Le professeur Nisand évoque le cas douloureux de jeunes femmes qui, ayant perdu leur utérus suite à une complication de leur grossesse, souhaitent faire appel à une mère porteuse. Mais la dernière mère porteuse à s'être exprimée en France a précisément perdu le sien suite à une hémorragie utérine ! Le risque existe lors de toute grossesse et chaque femme l'assume pour elle mais n'est-ce pas une tout autre affaire si c'est l'enfant d'une autre qu'elle porte ? Gardons-nous d'exciper de cas individuels dramatiques qui suscitent l'émotion, appellent la compassion, bref poussent à mettre en avant les sentiments. Il y a eu des rapports sentimentaux étroits entre certains maîtres et certains esclaves, certains patrons et certains domestiques, certains parents et certaines nourrices. Alors que les rapports à la nourrice au 19ème siècle ont souvent été dépeints de manière idyllique, on sait quelle réalité sociale se cachait derrière cette sentimentalité de façade.
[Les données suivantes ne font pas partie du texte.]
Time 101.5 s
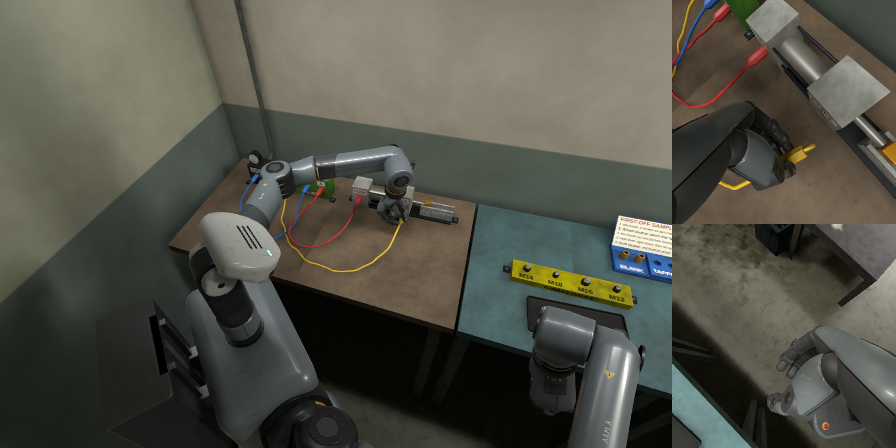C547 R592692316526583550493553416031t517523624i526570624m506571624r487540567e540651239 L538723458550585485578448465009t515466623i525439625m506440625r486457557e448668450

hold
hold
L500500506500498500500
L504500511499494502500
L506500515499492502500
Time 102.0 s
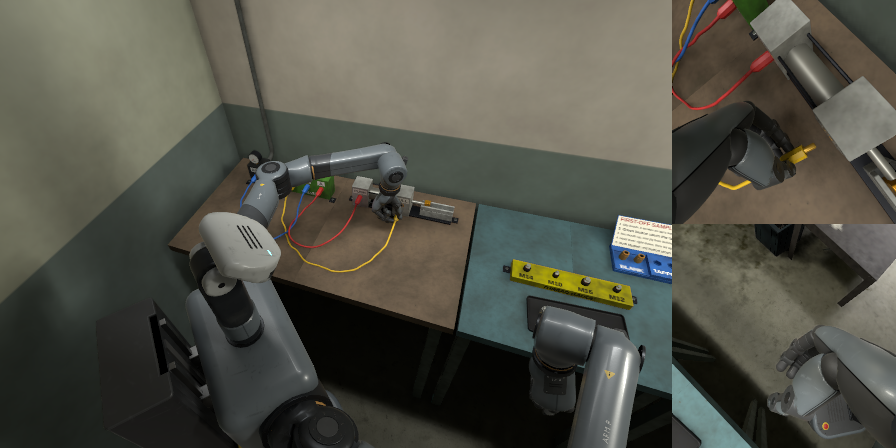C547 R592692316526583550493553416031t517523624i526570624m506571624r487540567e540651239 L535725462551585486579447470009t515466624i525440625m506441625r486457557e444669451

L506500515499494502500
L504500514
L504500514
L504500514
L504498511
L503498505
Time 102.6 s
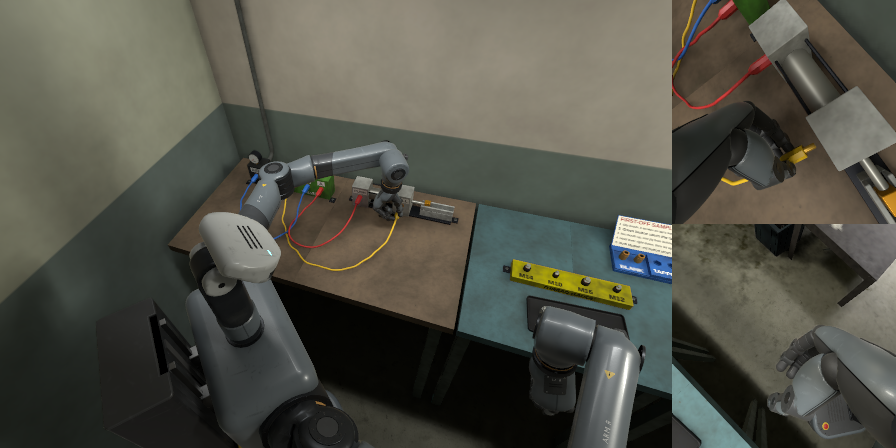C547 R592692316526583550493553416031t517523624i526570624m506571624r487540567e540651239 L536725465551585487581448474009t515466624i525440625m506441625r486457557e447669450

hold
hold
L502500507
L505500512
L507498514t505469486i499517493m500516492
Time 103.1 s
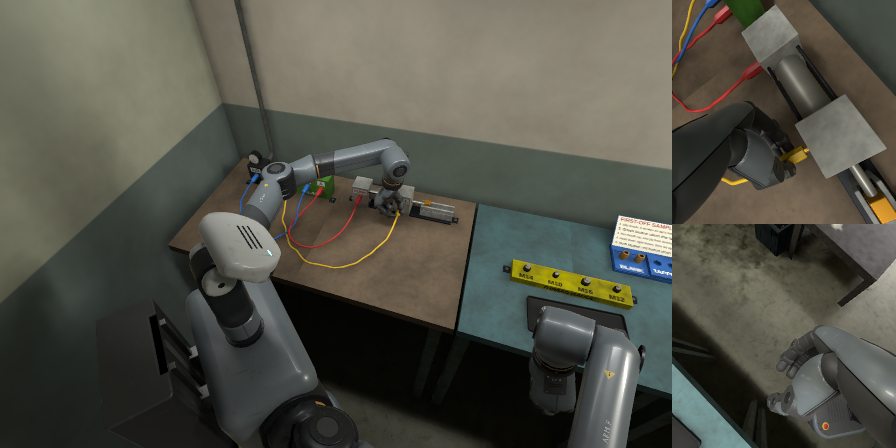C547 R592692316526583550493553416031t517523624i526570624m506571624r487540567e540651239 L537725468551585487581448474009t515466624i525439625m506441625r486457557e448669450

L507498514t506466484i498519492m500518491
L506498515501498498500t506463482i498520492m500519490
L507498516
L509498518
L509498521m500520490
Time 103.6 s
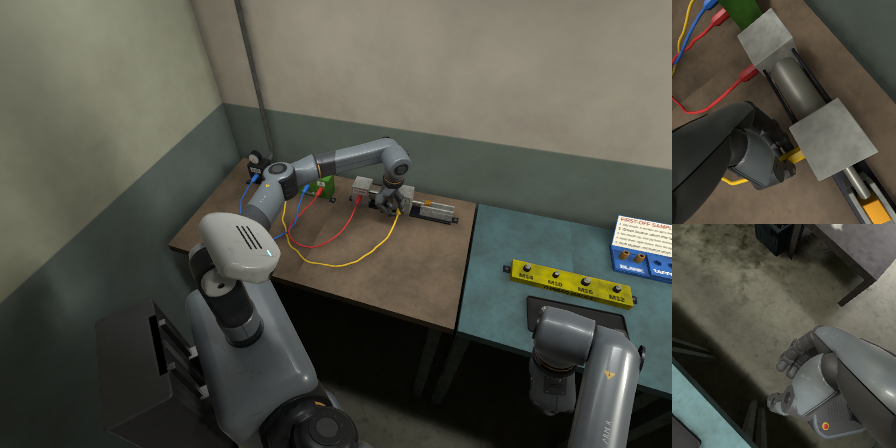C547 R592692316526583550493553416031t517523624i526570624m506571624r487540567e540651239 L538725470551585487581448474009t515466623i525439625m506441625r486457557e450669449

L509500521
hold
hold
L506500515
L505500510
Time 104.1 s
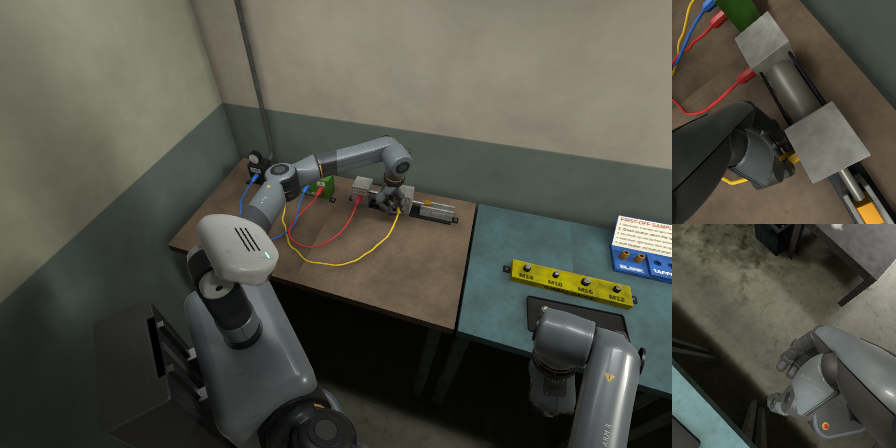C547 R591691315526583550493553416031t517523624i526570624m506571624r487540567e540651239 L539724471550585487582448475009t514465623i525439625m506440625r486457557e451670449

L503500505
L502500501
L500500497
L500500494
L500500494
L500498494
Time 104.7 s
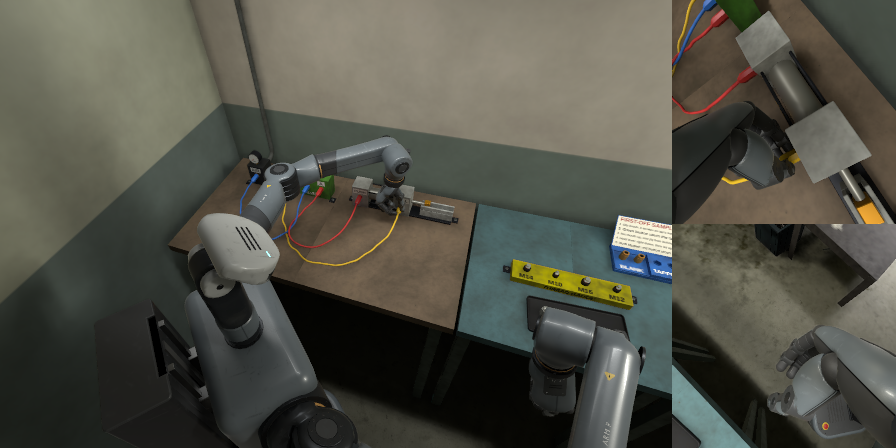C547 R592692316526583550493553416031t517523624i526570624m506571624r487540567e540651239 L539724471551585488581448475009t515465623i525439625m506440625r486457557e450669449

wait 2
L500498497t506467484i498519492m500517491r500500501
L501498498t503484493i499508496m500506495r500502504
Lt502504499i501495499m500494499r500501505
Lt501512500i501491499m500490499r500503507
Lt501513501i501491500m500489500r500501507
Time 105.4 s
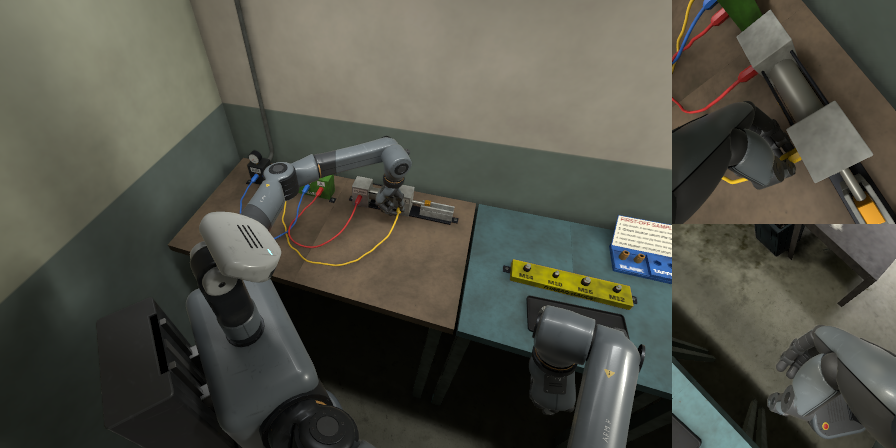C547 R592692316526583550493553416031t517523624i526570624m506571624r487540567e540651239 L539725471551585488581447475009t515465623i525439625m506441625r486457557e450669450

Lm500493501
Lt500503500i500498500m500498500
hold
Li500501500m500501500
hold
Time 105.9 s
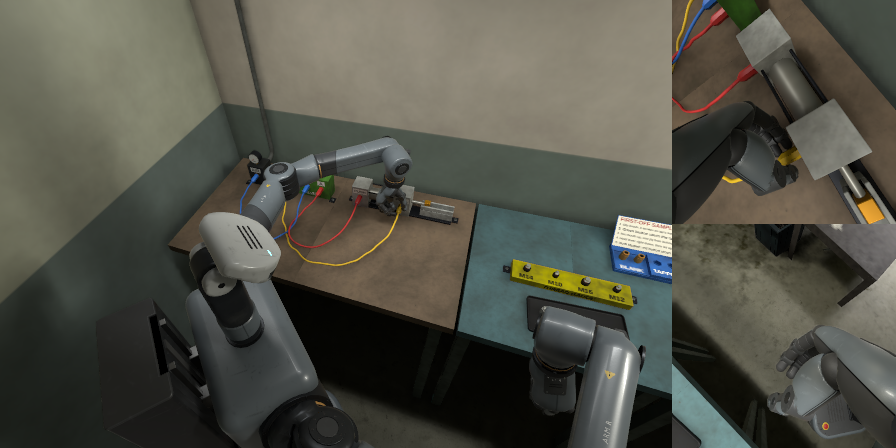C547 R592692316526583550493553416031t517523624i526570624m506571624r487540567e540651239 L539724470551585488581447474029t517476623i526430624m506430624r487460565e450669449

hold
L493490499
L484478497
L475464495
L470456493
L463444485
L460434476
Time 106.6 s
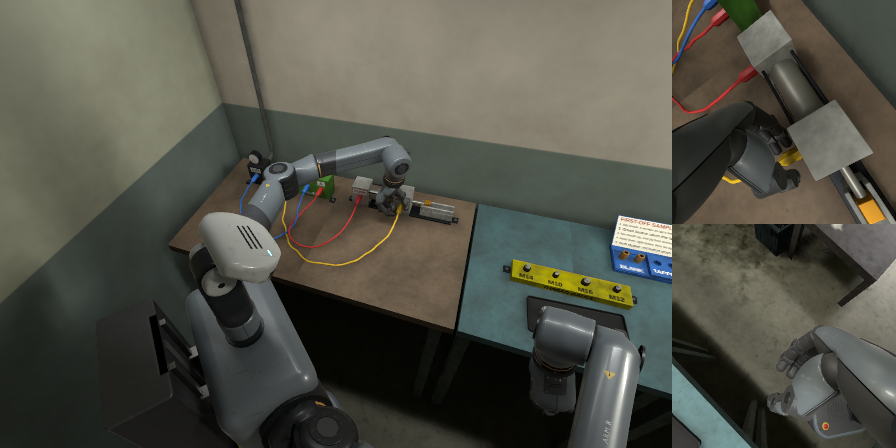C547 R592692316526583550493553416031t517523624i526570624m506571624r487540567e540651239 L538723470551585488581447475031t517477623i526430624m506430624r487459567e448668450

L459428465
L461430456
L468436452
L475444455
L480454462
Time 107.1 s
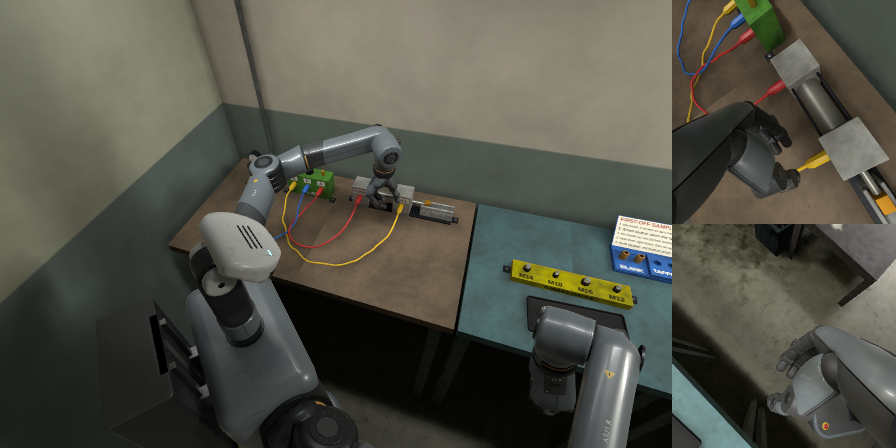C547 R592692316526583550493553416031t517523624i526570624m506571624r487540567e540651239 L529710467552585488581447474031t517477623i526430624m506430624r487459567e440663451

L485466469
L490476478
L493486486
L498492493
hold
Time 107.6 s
Si l'on considère que la maternité pour autrui constitue bien une servitude qui porte atteinte aux droits fondamentaux de la personne humaine, la seule solution est de lutter pour qu'elle ne soit jamais autorisée en France et qu'elle soit abolie là où elle se pratique. L'honnêteté exige d'ailleurs de dire que très peu de pays autorisent expressément la gestation pour autrui – j'emploie cette expression, que je récuse, car c'est ainsi qu'on appelle cette pratique dans ces pays.